Esvelt is also a strong proponent of “responsive science”, promoting transparency and community feedback for his work with gene-edited mice and Lyme disease on the islands of Martha’s Vineyard and Nantucket in Massachusetts.

Citing this standard within Esvelt’s MIT lab, Lunshof praised Target Malaria’s sustained engagement with local communities via its stakeholder teams, who translate its experiments into local languages and obtain informed consent to unleash the mosquitoes.

It was crucial to avoid the mistakes of the past, Lunshof says, citing the HapMap project of global human genetic variation, where unfulfilled promises of healthcare facilities were made in Nigeria in return for DNA samples.

“We have to introduce the project to them and they have to understand why we are doing this. We have to seek approvals from them, going house to house,” agreed Jonathan Kayondo, who leads Target Malaria’s operations in Uganda.

The main problem raised by local residents and with politicians who began enthusiastically backing the project, Kayondo said, was “the timeline” – the research will take years, if not decades, and people wanted results “tomorrow”.

Even with enthusiastic community consent, another question circles around the ecological effects of potentially removing a species from the food chain within a relatively short period of time. The impact is “likely to be minimal,” Burt said, adding there was “no predator that specialises in this particular species of mosquito”. Target Malaria has also only been gene-editing in one species of mosquito, rather than all the known malaria transmitting types present in Burkina Faso, he added.

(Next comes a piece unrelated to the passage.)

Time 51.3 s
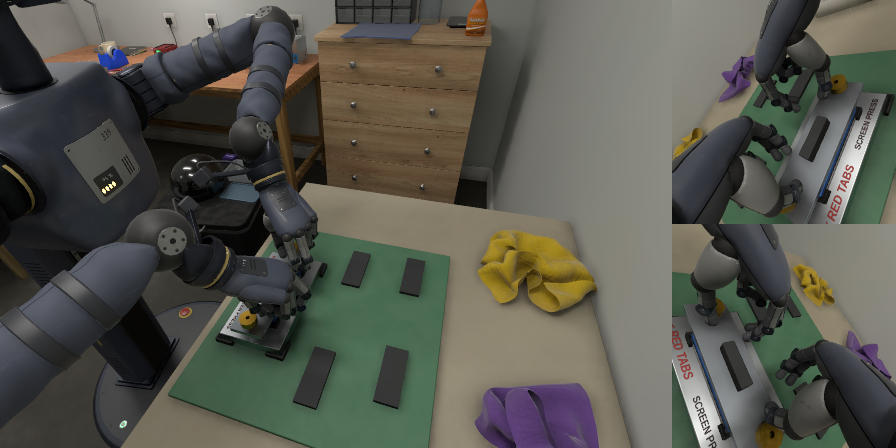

Despite these assumptions, time will be needed following the sterile male release to study the effects on the environment, and a gene drive would only go ahead if another batch of mosquitoes, this time of fertile males, was also successful.

Ultimately, nature itself may outfox any future Target Malaria gene drive. The use of CRISPR is not perfect, and sometimes individual cells can add or remove random DNA letters, meaning the modified code does not spread properly.

However, just like in antibiotics, natural resistance will also occur, meaning the team must tweak their models to give their gene drive enough time to work before evolution takes its own course.